LLMSAN is a tool for prompting-based bug detection. Equipped with the sanitization technique, LLMSAN can recognize false positives in the reported bugs without introducing huge additional token costs.

Structure of Project

├── README.md                              # README 
├── benchmark                              # Dataset
│   ├── Java                               # Java programs
│   │   ├── juliet-test-suite-APT          # Absolute Path Traversal
│   │   ├── juliet-test-suite-CI           # OS Command Injection
│   │   ├── juliet-test-suite-DBZ          # Divide-by-Zero
│   │   ├── juliet-test-suite-NPD          # Null Pointer Dereference
│   │   └── juliet-test-suite-XSS          # Cross-Site Scripting
│   └── case                               # Evaluation cases
├── lib                                    # Library
│   └── build.py                           # Build tree-sitter locally
├── log                                    # Output of LLMSAN and baselines
│   ├── baseline                           # Output of baselines
│   ├── llmsan                             # Output of LLMSAN
│   ├── batchreport.py                     # Summarize analysis reports
├── requirements.txt                       # requirement file
└── src                                    # Source code directory
 ├── batchrun.py                           # Entry of analysis
 ├── data                                  # Data transform directory
 │   └── transform.py                      # Prepare data by obfuscation
 ├── model                                 # LLM model related
 │   ├── detector.py                       # End-to-end CoT prompting-based detection
 │   ├── llm.py                            # LLM module
 │   └── utils.py                          # Basic setting of LLMs
 ├── parser                                # Parsing related
 │   └── parser.py                         # Parse LLM output
 ├── pipeline.py                           # Pipelines of LLMSAN and baselines
 ├── prompt                                # Prompt templates of different bug types
 └── sanitizer                             # Sanitizer related
 ├── analyzer.py                           # Program parsing-based analysis
 └── passes.py                             # Implementation of four sanitizers

Installation

  1. Clone the repository:

    git clone https://github.com/chengpeng-wang/LLMSAN.git
    cd LLMSAN
  2. Install the required dependencies:

    pip install -r requirements.txt
  3. Ensure you have the Tree-sitter library and language bindings installed:

    cd lib
    python build.py
  4. Configure the keys:

    export OPENAI_API_KEY=sk-xxxxxxxxxxxxxxxxxxxxxxxxxxxxxx

    Similarly, the other two keys can be set as follows:

    export REPLICATE_API_TOKEN=xxxxxx
    export GEMINI_KEY=xxxxxx

Quick Start

  1. Analyze a demo case using LLMSAN

    We can run the following commands to detect the XSS bug in the file CWE80_XSS__CWE182_Servlet_database_66.java as a demo.

    cd src
    python batchrun.py \
        --bug-type=xss \
        --detection-model=gpt-3.5-turbo \
        --sanitization-model=gpt-3.5-turbo \
        --analysis-mode=lazy \
        --project-mode=single \
        --engine=llmsan \
        -functionality-sanitize \
        -reachability-sanitize \
        --global-temperature=0.0 \
        --self-consistency-k=1

    If you want to detect all the XSS bugs, change --project-mode=single to --project-mode=all.

    If you want to detect kinds of bugs, change xss in --bug-type=xss to other bug types, which can be apt, ci, npd, and dbz.

    Then, you can summarize the analysis reports by running the command.
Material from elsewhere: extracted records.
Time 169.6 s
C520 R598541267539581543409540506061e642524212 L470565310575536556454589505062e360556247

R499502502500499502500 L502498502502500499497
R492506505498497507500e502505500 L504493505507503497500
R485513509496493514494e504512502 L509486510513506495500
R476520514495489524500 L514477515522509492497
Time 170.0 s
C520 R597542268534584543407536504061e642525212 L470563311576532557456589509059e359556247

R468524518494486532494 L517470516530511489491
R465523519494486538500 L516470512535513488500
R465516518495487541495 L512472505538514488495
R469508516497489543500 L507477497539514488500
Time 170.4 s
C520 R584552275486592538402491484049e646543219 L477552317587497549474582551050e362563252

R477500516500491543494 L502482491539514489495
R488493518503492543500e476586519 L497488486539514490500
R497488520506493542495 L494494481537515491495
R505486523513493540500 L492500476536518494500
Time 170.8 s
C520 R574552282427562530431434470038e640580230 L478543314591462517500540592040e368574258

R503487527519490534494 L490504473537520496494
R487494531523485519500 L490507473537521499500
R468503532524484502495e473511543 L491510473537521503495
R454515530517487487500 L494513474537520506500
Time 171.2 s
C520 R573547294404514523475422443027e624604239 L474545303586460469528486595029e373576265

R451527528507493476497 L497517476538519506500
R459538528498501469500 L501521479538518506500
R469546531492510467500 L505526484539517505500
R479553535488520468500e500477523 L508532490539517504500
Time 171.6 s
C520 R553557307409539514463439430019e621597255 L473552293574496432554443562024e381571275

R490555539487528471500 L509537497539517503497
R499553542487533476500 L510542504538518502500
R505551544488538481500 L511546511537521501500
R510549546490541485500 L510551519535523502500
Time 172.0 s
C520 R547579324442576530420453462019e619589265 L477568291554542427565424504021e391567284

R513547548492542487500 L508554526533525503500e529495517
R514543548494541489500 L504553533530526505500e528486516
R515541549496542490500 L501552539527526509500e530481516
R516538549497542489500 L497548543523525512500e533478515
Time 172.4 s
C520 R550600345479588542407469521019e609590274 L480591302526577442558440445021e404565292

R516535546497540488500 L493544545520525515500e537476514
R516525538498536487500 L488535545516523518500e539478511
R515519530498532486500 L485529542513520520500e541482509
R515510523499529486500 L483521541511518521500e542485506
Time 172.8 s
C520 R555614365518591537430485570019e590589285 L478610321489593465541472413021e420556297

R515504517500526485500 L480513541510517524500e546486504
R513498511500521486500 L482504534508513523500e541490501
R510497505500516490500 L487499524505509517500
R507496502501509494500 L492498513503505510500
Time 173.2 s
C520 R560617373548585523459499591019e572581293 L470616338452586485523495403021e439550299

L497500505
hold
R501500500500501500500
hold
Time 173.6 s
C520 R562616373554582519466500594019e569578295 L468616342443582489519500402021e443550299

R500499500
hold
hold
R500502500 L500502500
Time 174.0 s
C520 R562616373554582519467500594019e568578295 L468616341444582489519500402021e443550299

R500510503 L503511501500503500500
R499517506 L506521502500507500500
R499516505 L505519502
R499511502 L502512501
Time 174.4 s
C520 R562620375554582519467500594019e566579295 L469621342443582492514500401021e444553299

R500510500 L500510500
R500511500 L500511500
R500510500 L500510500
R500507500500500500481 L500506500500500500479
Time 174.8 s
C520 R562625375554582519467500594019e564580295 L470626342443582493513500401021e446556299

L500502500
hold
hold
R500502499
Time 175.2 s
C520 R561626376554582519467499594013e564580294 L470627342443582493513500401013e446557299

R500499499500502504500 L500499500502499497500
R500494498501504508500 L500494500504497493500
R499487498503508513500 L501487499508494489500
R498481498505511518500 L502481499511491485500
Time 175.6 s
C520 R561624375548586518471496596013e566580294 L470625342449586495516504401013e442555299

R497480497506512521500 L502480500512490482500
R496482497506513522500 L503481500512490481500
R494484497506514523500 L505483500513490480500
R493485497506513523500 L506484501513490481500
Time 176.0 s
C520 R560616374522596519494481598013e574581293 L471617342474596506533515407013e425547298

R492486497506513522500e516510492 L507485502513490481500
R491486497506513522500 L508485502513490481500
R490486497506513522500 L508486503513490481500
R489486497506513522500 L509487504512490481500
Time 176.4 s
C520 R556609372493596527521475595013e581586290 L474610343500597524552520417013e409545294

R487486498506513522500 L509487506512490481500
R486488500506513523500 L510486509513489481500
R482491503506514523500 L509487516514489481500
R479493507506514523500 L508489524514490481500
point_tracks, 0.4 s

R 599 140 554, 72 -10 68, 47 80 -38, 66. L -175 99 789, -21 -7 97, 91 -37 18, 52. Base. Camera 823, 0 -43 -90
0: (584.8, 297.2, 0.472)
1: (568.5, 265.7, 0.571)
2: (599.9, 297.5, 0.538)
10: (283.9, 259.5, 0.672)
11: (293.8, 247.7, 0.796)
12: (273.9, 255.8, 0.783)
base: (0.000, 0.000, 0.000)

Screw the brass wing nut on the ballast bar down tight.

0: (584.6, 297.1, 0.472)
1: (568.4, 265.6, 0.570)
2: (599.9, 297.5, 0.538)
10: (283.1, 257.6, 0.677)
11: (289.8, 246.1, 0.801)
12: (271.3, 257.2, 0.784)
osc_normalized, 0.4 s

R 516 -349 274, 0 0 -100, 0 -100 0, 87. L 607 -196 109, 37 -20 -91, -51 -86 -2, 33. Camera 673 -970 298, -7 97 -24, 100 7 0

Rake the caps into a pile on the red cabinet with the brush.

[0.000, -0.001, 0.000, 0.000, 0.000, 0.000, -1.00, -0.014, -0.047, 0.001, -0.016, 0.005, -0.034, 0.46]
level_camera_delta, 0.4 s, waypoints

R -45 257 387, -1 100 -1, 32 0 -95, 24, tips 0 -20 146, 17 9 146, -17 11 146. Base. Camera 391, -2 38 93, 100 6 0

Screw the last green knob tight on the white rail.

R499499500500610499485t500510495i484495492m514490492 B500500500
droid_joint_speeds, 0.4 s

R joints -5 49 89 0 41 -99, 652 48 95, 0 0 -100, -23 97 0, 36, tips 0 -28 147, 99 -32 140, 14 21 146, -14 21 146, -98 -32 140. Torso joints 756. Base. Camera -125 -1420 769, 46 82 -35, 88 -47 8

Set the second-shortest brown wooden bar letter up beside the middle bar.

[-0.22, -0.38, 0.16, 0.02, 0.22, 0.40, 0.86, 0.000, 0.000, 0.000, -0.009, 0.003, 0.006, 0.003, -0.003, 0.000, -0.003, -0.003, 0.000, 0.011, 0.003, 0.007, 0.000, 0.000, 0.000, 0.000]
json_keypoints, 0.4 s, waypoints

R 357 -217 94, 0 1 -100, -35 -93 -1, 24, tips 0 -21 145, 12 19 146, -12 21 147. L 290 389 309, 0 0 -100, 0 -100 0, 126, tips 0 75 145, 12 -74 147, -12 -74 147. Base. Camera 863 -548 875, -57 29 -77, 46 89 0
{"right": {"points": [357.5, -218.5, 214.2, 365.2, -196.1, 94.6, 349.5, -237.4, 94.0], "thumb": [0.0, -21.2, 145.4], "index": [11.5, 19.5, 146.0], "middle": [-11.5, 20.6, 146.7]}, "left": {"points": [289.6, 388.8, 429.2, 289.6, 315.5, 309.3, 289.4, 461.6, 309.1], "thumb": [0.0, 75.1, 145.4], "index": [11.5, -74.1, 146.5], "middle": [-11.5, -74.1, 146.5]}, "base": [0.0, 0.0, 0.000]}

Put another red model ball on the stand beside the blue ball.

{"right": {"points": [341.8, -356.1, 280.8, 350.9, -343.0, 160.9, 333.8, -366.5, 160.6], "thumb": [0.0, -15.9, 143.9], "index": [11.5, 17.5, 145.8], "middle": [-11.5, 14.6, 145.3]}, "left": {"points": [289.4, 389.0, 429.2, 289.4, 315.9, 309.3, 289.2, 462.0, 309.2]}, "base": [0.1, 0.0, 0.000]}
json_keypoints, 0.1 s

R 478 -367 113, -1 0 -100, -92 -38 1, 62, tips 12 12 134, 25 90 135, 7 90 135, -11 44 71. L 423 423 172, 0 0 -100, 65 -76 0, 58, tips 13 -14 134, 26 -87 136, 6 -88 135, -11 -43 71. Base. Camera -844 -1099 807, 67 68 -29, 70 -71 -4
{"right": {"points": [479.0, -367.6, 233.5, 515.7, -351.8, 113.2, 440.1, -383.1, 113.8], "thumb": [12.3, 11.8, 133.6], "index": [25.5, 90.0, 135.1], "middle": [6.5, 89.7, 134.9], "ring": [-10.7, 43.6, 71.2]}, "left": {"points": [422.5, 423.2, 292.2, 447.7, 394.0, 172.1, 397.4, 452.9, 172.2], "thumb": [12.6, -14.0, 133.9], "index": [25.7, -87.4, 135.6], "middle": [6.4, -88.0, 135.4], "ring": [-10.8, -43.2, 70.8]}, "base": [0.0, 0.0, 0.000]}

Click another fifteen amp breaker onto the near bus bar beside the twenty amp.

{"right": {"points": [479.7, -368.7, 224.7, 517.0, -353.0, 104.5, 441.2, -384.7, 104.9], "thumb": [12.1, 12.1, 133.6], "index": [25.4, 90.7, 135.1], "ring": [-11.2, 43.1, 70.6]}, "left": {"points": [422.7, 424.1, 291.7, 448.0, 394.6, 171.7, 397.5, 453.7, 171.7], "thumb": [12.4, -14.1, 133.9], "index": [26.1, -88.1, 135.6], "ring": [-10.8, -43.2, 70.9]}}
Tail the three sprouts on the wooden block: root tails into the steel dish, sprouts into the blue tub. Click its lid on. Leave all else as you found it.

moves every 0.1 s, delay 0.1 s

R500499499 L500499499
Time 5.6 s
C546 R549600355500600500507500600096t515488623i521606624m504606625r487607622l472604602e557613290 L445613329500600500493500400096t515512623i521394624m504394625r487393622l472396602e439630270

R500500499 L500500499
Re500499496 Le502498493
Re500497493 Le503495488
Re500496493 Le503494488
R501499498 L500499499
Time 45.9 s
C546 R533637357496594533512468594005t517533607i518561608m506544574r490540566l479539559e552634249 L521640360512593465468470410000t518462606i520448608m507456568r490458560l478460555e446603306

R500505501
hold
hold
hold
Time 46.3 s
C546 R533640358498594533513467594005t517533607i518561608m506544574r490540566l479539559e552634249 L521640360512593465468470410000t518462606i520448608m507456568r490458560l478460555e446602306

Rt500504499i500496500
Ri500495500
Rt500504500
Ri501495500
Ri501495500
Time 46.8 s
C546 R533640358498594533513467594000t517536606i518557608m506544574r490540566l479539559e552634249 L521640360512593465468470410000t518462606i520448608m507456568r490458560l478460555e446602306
Remember that you should make the values of the common options of batchrun and batchreport the same.

    cd log
    python batchreport.py \
        --bug-type=xss \
        --detection-model=gpt-3.5-turbo \
        --sanitization-model=gpt-3.5-turbo \
        --project-mode=single \
        --engine=llmsan \
        --global-temperature=0.0 \
        --self-consistency-k=1

    The summary of the analysis will be dumped to report.json in the directory log. In each item, the following dictionary shows the details of the detection and sanitization:

    "result": {
        "type_sanitize": 1,
        "functionality_sanitize": 1,
        "order_sanitize": 1,
        "reachability_sanitize": 1,
        "total": 1,
        "final": 1
    }

    The values of "xxx_sanitize" indicate whether the data-flow path violates any syntactic or semantic property. If the value is 1, the property is not violated. If the value of "final" is 1, the bug report is recognized as true bug as all the sanitizers do not discover any violations.

  2. Analyze a demo case using baselines

    You can execute the following commands to run the baseline SC-CoT-Check upon the file CWE80_XSS__CWE182_Servlet_database_66.java as a demo, where self-consistency-k is set to 5 and the temperature is 0.5.

    cd src
    python batchrun.py \
        --bug-type=xss \
        --detection-model=gpt-3.5-turbo \
        --sanitization-model=gpt-3.5-turbo \
        --analysis-mode=lazy \
        --project-mode=single \
        --engine=baseline \
        --global-temperature=0.5 \
        -step-by-step-check \
        --self-consistency-k=5

    You can remove -step-by-step-check to disable CoT strategy and set self-consistency-k to 1 to disable self-consistency.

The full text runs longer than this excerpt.